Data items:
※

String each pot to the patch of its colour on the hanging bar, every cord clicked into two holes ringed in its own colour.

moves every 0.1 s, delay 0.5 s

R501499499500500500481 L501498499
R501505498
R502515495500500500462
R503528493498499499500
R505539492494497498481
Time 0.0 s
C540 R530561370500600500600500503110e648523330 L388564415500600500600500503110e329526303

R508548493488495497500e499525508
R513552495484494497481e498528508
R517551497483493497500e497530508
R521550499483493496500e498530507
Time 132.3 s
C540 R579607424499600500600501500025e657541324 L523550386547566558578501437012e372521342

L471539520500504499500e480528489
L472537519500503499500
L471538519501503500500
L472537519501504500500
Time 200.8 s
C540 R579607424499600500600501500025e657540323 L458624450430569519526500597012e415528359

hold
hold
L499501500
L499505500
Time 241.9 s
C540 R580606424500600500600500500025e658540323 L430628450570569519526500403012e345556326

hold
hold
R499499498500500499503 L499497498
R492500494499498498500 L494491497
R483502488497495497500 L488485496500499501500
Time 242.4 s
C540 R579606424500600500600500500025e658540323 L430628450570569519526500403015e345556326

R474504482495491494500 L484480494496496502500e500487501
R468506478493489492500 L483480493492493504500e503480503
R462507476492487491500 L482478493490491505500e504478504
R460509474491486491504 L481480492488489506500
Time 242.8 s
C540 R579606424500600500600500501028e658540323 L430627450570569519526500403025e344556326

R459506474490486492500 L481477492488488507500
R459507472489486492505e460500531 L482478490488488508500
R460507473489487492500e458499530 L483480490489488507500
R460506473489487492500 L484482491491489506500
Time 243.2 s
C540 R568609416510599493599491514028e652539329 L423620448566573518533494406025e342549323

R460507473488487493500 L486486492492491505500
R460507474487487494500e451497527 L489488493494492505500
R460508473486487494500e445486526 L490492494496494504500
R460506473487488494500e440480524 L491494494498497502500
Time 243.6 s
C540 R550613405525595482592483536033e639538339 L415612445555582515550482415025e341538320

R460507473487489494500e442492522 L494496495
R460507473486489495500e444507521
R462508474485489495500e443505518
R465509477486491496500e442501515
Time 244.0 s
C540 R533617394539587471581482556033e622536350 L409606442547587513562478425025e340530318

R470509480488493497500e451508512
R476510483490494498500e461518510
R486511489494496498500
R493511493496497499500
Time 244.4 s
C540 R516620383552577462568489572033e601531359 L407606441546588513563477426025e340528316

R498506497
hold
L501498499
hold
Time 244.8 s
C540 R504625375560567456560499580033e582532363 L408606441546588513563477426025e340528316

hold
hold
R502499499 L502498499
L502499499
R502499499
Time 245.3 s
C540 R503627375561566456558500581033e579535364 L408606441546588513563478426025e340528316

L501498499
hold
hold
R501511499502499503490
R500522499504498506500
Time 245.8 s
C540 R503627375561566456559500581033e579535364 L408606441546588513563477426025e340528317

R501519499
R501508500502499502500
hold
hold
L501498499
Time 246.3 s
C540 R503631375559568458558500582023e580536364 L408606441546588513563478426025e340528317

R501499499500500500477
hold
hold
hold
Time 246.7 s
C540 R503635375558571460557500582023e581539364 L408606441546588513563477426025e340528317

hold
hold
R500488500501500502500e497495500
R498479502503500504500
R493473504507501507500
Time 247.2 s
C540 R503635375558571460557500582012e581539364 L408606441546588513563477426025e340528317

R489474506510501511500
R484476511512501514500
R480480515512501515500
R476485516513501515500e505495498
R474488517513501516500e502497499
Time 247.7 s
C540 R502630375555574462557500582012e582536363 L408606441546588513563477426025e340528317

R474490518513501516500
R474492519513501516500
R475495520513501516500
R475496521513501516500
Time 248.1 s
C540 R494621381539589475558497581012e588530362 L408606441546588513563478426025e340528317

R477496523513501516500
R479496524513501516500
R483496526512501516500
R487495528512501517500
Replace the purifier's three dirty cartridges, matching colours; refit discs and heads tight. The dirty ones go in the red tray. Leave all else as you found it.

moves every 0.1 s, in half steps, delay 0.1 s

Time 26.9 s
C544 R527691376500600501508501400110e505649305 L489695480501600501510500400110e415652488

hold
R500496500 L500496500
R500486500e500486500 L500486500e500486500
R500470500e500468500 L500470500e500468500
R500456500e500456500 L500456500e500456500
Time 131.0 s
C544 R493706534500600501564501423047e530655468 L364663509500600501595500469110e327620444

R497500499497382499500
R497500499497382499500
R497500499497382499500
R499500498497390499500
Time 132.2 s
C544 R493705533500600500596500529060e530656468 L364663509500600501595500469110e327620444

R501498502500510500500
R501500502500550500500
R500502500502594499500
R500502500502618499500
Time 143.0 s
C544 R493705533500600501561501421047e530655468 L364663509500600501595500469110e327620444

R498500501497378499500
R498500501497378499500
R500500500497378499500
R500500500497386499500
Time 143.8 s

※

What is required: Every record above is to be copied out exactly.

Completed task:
String each pot to the patch of its colour on the hanging bar, every cord clicked into two holes ringed in its own colour.

moves every 0.1 s, delay 0.5 s

R501499499500500500481 L501498499
R501505498
R502515495500500500462
R503528493498499499500
R505539492494497498481
Time 0.0 s
C540 R530561370500600500600500503110e648523330 L388564415500600500600500503110e329526303

R508548493488495497500e499525508
R513552495484494497481e498528508
R517551497483493497500e497530508
R521550499483493496500e498530507
Time 132.3 s
C540 R579607424499600500600501500025e657541324 L523550386547566558578501437012e372521342

L471539520500504499500e480528489
L472537519500503499500
L471538519501503500500
L472537519501504500500
Time 200.8 s
C540 R579607424499600500600501500025e657540323 L458624450430569519526500597012e415528359

hold
hold
L499501500
L499505500
Time 241.9 s
C540 R580606424500600500600500500025e658540323 L430628450570569519526500403012e345556326

hold
hold
R499499498500500499503 L499497498
R492500494499498498500 L494491497
R483502488497495497500 L488485496500499501500
Time 242.4 s
C540 R579606424500600500600500500025e658540323 L430628450570569519526500403015e345556326

R474504482495491494500 L484480494496496502500e500487501
R468506478493489492500 L483480493492493504500e503480503
R462507476492487491500 L482478493490491505500e504478504
R460509474491486491504 L481480492488489506500
Time 242.8 s
C540 R579606424500600500600500501028e658540323 L430627450570569519526500403025e344556326

R459506474490486492500 L481477492488488507500
R459507472489486492505e460500531 L482478490488488508500
R460507473489487492500e458499530 L483480490489488507500
R460506473489487492500 L484482491491489506500
Time 243.2 s
C540 R568609416510599493599491514028e652539329 L423620448566573518533494406025e342549323

R460507473488487493500 L486486492492491505500
R460507474487487494500e451497527 L489488493494492505500
R460508473486487494500e445486526 L490492494496494504500
R460506473487488494500e440480524 L491494494498497502500
Time 243.6 s
C540 R550613405525595482592483536033e639538339 L415612445555582515550482415025e341538320

R460507473487489494500e442492522 L494496495
R460507473486489495500e444507521
R462508474485489495500e443505518
R465509477486491496500e442501515
Time 244.0 s
C540 R533617394539587471581482556033e622536350 L409606442547587513562478425025e340530318

R470509480488493497500e451508512
R476510483490494498500e461518510
R486511489494496498500
R493511493496497499500
Time 244.4 s
C540 R516620383552577462568489572033e601531359 L407606441546588513563477426025e340528316

R498506497
hold
L501498499
hold
Time 244.8 s
C540 R504625375560567456560499580033e582532363 L408606441546588513563477426025e340528316

hold
hold
R502499499 L502498499
L502499499
R502499499
Time 245.3 s
C540 R503627375561566456558500581033e579535364 L408606441546588513563478426025e340528316

L501498499
hold
hold
R501511499502499503490
R500522499504498506500
Time 245.8 s
C540 R503627375561566456559500581033e579535364 L408606441546588513563477426025e340528317

R501519499
R501508500502499502500
hold
hold
L501498499
Time 246.3 s
C540 R503631375559568458558500582023e580536364 L408606441546588513563478426025e340528317

R501499499500500500477
hold
hold
hold
Time 246.7 s
C540 R503635375558571460557500582023e581539364 L408606441546588513563477426025e340528317

hold
hold
R500488500501500502500e497495500
R498479502503500504500
R493473504507501507500
Time 247.2 s
C540 R503635375558571460557500582012e581539364 L408606441546588513563477426025e340528317

R489474506510501511500
R484476511512501514500
R480480515512501515500
R476485516513501515500e505495498
R474488517513501516500e502497499
Time 247.7 s
C540 R502630375555574462557500582012e582536363 L408606441546588513563477426025e340528317

R474490518513501516500
R474492519513501516500
R475495520513501516500
R475496521513501516500
Time 248.1 s
C540 R494621381539589475558497581012e588530362 L408606441546588513563478426025e340528317

R477496523513501516500
R479496524513501516500
R483496526512501516500
R487495528512501517500
Replace the purifier's three dirty cartridges, matching colours; refit discs and heads tight. The dirty ones go in the red tray. Leave all else as you found it.

moves every 0.1 s, in half steps, delay 0.1 s

Time 26.9 s
C544 R527691376500600501508501400110e505649305 L489695480501600501510500400110e415652488

hold
R500496500 L500496500
R500486500e500486500 L500486500e500486500
R500470500e500468500 L500470500e500468500
R500456500e500456500 L500456500e500456500
Time 131.0 s
C544 R493706534500600501564501423047e530655468 L364663509500600501595500469110e327620444

R497500499497382499500
R497500499497382499500
R497500499497382499500
R499500498497390499500
Time 132.2 s
C544 R493705533500600500596500529060e530656468 L364663509500600501595500469110e327620444

R501498502500510500500
R501500502500550500500
R500502500502594499500
R500502500502618499500
Time 143.0 s
C544 R493705533500600501561501421047e530655468 L364663509500600501595500469110e327620444

R498500501497378499500
R498500501497378499500
R500500500497378499500
R500500500497386499500
Time 143.8 s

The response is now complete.